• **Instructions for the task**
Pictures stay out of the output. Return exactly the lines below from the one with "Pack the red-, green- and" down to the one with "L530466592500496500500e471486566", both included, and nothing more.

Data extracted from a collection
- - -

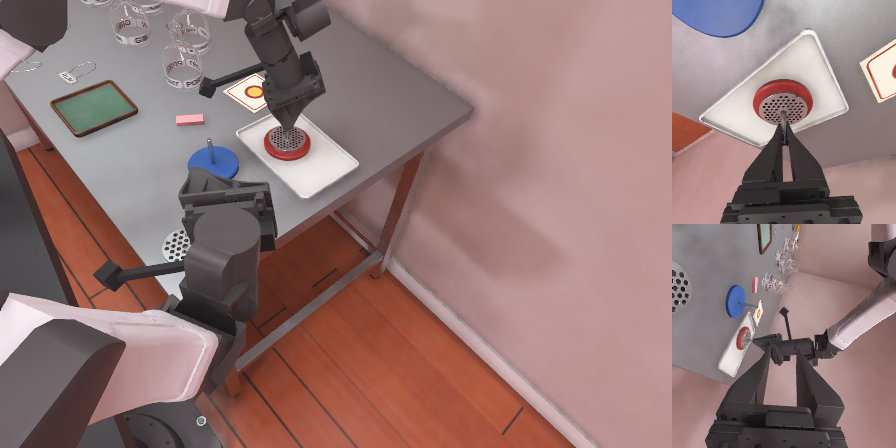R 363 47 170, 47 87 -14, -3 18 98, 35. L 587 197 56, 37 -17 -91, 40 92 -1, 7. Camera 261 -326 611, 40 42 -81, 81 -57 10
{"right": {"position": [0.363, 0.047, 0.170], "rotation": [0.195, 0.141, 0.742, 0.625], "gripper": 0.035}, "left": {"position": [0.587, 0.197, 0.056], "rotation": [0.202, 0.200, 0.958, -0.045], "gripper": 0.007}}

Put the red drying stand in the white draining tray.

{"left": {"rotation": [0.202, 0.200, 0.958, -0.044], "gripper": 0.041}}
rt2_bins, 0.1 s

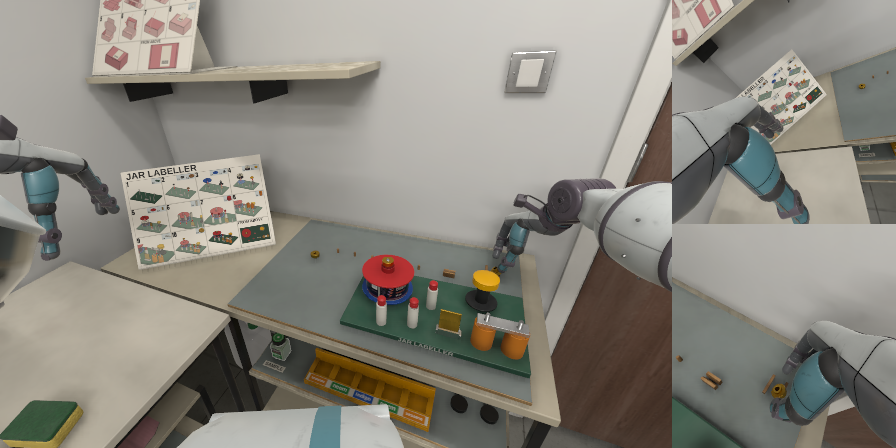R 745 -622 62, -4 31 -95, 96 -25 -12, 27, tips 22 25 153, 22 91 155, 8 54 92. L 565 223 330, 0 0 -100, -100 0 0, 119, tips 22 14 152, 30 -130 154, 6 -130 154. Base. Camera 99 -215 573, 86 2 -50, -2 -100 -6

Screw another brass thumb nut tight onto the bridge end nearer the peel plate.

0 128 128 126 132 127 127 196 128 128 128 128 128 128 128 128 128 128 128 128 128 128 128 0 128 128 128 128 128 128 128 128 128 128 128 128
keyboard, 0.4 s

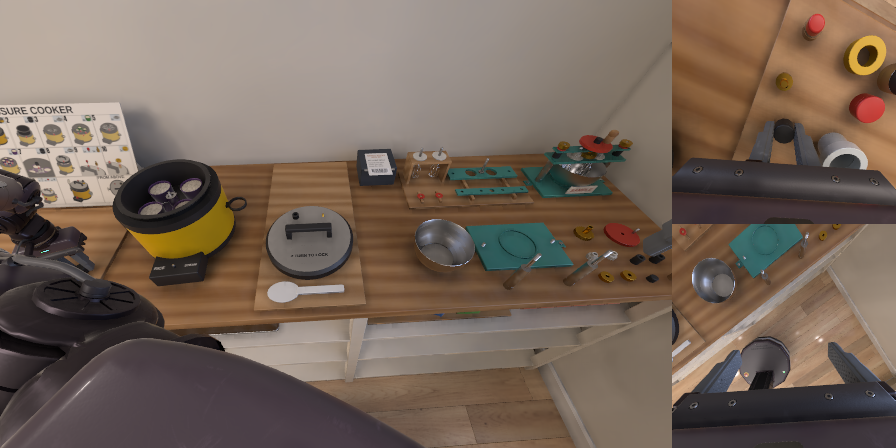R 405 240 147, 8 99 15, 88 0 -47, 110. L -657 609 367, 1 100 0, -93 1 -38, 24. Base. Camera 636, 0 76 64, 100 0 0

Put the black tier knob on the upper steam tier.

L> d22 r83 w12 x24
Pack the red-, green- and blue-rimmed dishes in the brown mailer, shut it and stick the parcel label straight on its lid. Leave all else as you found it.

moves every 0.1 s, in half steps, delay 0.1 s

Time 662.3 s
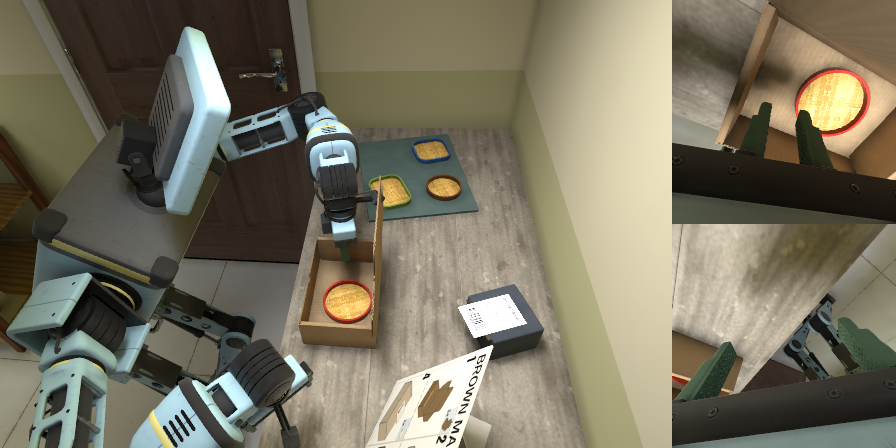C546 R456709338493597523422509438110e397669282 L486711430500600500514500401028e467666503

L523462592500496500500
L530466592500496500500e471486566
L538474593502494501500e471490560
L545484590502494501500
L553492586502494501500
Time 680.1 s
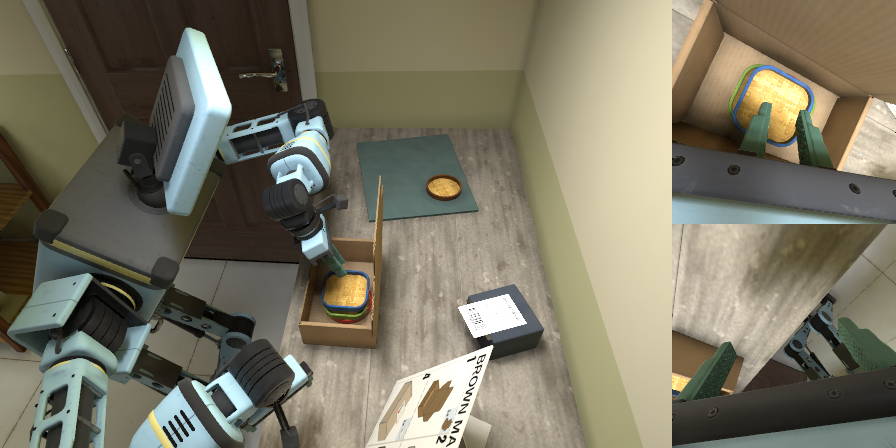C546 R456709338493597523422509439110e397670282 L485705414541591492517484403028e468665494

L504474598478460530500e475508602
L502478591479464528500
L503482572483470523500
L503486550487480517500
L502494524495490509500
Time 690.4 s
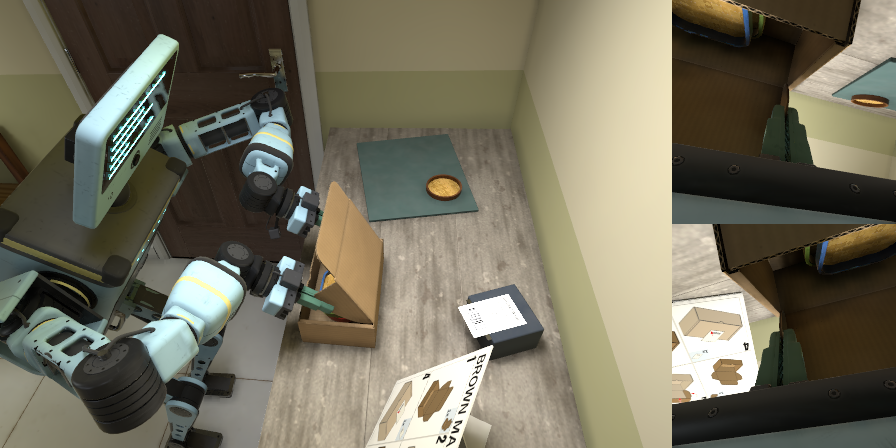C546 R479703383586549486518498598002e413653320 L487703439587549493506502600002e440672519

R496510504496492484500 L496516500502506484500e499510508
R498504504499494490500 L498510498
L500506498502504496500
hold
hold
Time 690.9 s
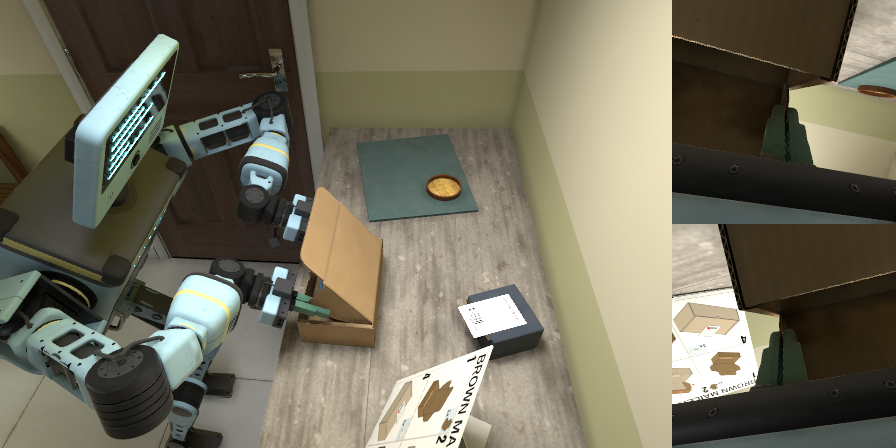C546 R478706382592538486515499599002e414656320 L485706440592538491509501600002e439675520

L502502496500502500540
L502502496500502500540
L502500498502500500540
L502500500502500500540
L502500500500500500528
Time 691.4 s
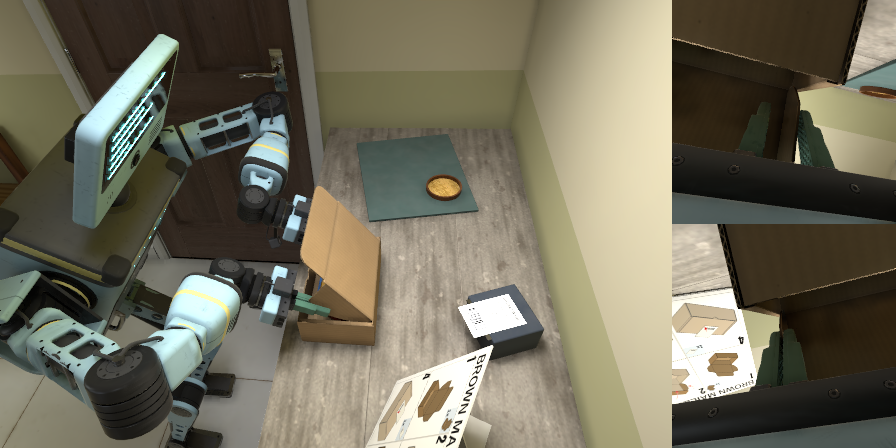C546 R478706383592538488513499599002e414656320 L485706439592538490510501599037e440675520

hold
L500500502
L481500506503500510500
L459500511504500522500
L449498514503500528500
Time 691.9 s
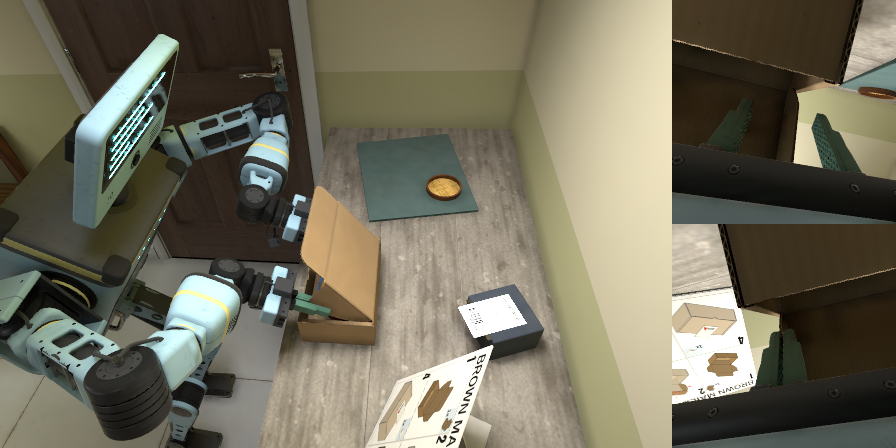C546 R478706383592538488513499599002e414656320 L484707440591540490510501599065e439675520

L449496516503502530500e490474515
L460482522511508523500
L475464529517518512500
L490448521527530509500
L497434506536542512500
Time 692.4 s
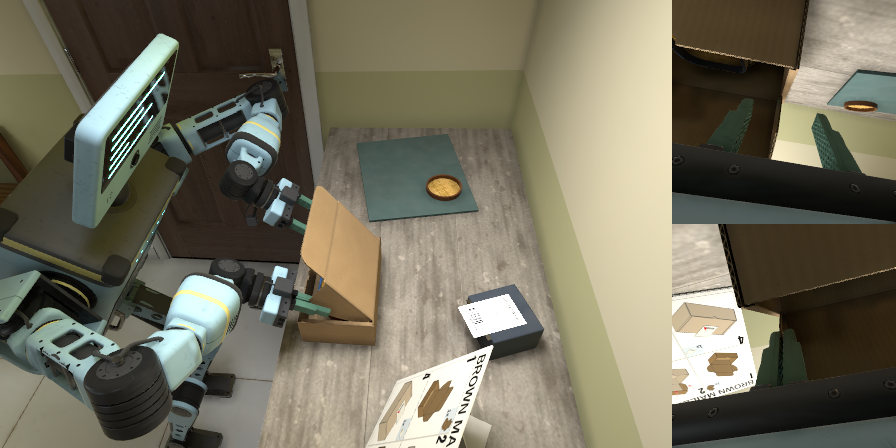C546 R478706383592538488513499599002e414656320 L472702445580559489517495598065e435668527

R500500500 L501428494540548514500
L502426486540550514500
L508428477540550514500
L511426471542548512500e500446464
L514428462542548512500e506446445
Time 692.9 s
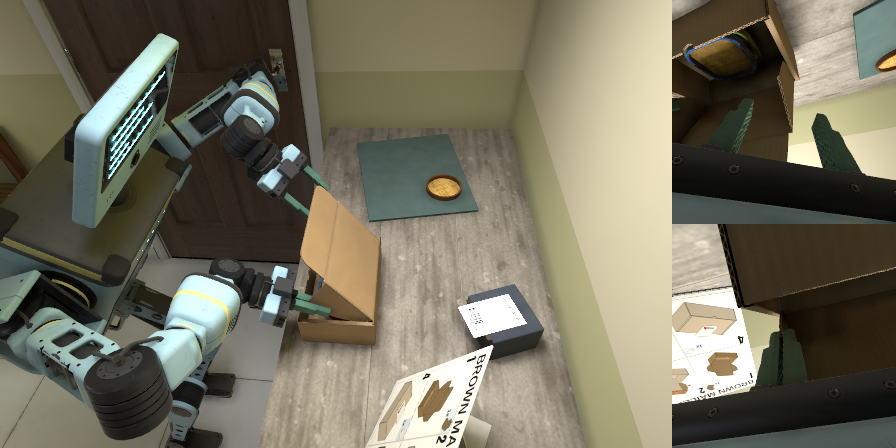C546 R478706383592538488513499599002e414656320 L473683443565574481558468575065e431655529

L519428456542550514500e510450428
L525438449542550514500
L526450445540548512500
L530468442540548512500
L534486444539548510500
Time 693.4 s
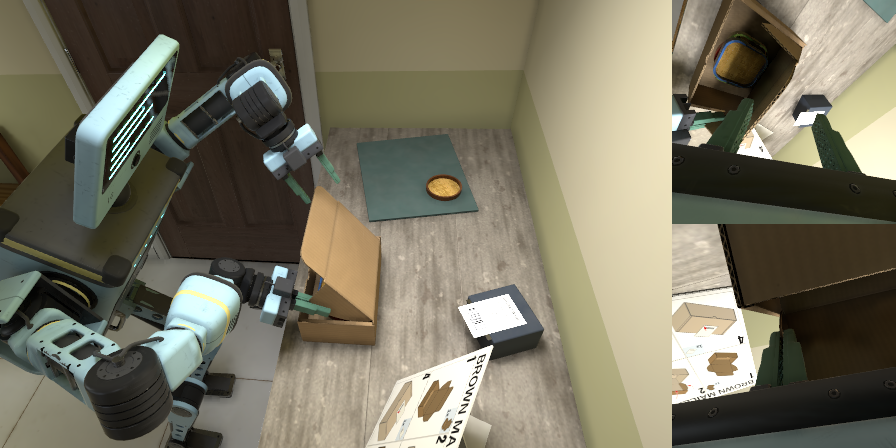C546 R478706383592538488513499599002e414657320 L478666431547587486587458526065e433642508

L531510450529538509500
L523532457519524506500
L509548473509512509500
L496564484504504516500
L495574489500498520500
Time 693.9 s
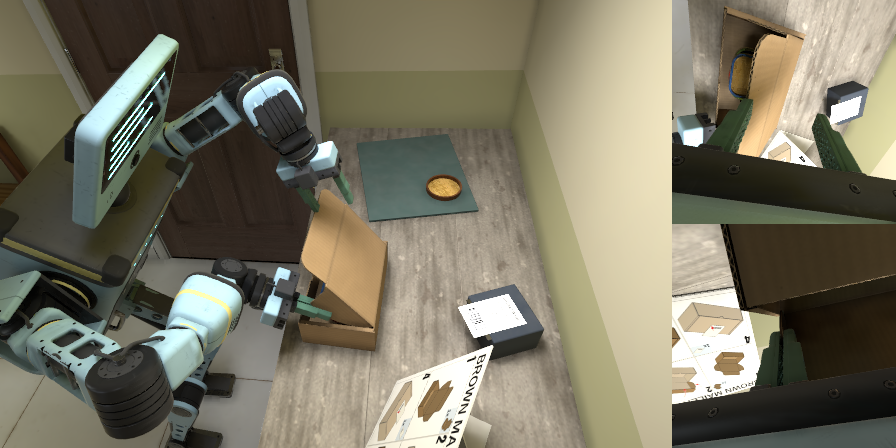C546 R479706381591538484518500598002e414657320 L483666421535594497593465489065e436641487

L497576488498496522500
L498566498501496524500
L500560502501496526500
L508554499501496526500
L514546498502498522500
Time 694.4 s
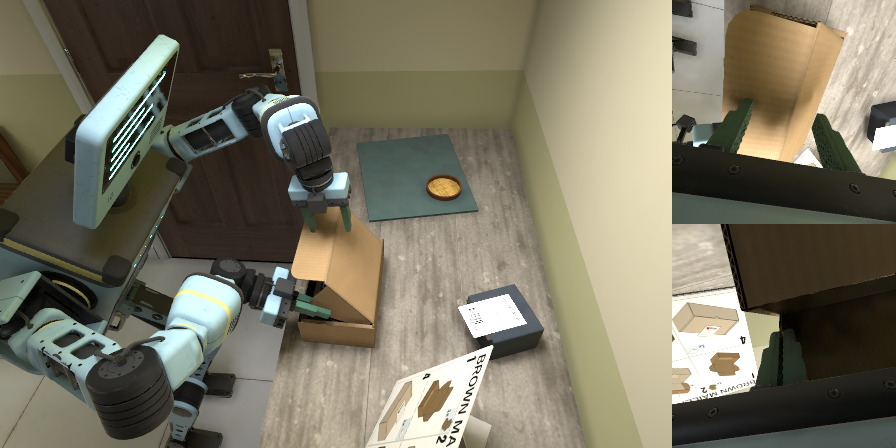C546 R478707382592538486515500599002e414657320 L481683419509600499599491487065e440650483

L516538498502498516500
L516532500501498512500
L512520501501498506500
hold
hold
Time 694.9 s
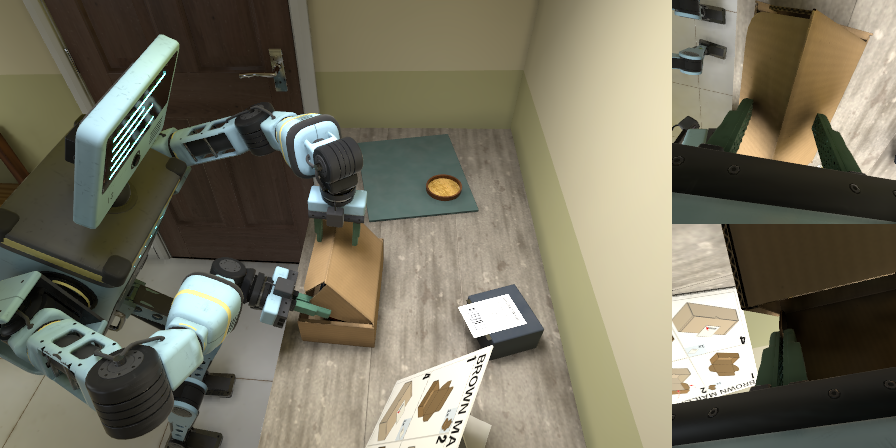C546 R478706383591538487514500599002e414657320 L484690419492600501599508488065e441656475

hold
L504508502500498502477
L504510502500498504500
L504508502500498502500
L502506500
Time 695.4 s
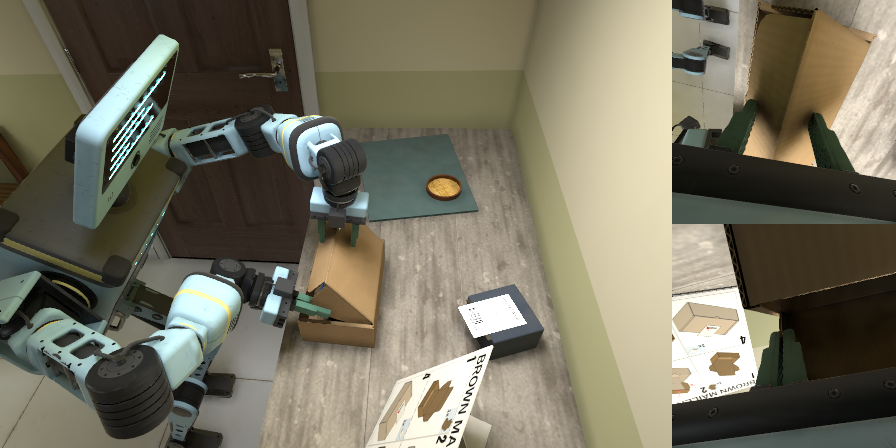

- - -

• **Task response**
Pack the red-, green- and blue-rimmed dishes in the brown mailer, shut it and stick the parcel label straight on its lid. Leave all else as you found it.

moves every 0.1 s, in half steps, delay 0.1 s

Time 662.3 s
C546 R456709338493597523422509438110e397669282 L486711430500600500514500401028e467666503

L523462592500496500500
L530466592500496500500e471486566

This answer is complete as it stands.